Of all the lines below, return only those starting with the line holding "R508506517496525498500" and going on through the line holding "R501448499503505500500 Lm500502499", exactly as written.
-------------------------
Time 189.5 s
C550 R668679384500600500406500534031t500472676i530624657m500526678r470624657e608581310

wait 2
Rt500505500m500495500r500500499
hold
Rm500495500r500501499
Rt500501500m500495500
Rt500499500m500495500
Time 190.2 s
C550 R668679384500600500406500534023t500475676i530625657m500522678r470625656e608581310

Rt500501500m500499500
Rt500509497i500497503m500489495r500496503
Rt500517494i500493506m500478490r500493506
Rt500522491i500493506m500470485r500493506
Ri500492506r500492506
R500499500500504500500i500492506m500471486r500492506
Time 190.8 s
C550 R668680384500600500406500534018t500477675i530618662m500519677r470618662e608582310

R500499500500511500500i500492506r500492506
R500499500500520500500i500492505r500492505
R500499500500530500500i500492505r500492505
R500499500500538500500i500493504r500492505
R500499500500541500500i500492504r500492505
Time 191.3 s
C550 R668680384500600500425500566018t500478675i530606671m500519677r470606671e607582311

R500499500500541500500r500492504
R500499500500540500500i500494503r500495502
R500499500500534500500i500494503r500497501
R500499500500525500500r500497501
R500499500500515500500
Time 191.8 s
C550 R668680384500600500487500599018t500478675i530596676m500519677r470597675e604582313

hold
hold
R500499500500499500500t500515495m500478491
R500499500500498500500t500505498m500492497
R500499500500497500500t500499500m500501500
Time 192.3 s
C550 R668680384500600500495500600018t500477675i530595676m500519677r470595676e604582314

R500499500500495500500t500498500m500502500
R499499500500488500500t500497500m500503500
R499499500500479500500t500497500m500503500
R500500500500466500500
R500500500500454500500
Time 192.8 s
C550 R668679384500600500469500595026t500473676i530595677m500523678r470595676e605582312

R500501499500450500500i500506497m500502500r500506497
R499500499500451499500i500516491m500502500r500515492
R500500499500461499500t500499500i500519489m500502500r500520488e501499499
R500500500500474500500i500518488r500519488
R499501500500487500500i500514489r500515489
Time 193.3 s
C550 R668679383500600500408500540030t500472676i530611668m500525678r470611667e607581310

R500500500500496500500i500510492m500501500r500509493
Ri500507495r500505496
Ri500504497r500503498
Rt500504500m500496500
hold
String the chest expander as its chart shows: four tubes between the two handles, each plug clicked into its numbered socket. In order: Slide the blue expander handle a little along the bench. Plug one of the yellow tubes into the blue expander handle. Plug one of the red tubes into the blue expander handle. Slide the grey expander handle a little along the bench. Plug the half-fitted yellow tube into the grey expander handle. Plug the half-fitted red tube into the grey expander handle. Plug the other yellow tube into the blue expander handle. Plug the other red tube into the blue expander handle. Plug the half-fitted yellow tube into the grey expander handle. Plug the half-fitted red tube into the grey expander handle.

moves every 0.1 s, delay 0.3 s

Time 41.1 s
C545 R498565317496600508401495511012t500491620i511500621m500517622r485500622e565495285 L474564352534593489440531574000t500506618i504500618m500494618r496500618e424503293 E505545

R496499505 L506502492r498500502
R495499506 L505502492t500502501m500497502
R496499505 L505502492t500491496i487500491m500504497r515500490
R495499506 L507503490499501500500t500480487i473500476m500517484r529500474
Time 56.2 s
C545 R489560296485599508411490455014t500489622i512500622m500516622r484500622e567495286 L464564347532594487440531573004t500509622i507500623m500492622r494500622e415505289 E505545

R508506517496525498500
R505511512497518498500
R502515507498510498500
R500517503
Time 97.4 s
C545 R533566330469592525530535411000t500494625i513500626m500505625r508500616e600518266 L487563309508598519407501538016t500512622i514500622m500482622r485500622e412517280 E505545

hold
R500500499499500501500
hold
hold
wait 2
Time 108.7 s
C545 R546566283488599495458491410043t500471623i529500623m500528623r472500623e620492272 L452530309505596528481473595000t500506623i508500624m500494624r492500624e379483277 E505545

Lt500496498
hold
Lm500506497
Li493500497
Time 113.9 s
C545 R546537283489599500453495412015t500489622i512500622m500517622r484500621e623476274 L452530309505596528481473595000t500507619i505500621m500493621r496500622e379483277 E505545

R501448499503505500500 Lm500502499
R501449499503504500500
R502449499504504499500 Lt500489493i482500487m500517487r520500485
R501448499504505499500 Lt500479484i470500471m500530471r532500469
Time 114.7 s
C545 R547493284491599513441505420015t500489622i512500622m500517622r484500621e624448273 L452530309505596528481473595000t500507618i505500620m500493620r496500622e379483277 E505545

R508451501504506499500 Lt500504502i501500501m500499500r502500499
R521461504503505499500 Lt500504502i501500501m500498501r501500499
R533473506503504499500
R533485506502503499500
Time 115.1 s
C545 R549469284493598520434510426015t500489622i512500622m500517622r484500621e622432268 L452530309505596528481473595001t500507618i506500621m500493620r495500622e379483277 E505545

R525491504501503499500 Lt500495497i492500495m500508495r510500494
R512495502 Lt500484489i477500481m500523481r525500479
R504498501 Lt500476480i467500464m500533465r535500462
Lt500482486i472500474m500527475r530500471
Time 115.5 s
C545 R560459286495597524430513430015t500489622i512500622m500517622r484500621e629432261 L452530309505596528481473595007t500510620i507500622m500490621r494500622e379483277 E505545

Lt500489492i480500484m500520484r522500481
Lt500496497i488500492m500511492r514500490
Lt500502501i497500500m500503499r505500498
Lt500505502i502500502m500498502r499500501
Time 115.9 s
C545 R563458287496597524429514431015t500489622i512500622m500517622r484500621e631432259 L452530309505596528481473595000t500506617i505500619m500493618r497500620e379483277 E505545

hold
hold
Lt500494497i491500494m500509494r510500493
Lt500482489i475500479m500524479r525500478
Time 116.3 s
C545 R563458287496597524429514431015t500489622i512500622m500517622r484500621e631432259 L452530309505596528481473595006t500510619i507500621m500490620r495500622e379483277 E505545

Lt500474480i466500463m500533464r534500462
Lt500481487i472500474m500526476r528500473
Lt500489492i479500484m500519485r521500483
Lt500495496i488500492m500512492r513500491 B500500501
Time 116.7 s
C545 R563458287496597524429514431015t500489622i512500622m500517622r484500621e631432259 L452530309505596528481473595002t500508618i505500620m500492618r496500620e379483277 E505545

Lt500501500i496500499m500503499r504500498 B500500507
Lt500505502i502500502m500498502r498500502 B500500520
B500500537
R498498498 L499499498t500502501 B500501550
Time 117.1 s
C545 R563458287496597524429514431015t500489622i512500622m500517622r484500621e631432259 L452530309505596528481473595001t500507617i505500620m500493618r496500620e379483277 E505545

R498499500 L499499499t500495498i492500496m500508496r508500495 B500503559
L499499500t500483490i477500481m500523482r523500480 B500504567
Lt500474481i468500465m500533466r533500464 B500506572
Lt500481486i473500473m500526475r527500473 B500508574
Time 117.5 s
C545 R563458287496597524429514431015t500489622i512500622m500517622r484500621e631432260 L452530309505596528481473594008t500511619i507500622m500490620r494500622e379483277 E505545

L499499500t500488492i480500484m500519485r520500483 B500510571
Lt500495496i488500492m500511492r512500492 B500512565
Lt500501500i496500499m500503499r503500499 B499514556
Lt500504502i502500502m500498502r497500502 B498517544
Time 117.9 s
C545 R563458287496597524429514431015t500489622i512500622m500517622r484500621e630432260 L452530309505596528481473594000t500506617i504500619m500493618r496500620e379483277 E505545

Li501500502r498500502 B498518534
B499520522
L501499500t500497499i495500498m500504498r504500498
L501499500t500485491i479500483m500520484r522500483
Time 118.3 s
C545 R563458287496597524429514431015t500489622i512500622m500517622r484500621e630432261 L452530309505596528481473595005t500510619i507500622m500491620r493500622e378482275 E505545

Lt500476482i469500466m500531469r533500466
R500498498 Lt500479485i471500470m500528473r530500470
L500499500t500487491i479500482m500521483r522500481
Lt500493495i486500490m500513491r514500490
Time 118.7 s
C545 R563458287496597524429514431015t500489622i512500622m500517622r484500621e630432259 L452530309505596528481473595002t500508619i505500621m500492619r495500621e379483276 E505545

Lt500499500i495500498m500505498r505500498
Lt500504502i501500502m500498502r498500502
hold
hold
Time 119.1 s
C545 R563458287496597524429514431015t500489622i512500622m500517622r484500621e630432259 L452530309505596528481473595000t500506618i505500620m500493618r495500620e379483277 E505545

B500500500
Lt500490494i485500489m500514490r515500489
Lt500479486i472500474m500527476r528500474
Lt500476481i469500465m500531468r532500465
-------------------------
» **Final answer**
R508506517496525498500
R505511512497518498500
R502515507498510498500
R500517503
Time 97.4 s
C545 R533566330469592525530535411000t500494625i513500626m500505625r508500616e600518266 L487563309508598519407501538016t500512622i514500622m500482622r485500622e412517280 E505545

hold
R500500499499500501500
hold
hold
wait 2
Time 108.7 s
C545 R546566283488599495458491410043t500471623i529500623m500528623r472500623e620492272 L452530309505596528481473595000t500506623i508500624m500494624r492500624e379483277 E505545

Lt500496498
hold
Lm500506497
Li493500497
Time 113.9 s
C545 R546537283489599500453495412015t500489622i512500622m500517622r484500621e623476274 L452530309505596528481473595000t500507619i505500621m500493621r496500622e379483277 E505545

R501448499503505500500 Lm500502499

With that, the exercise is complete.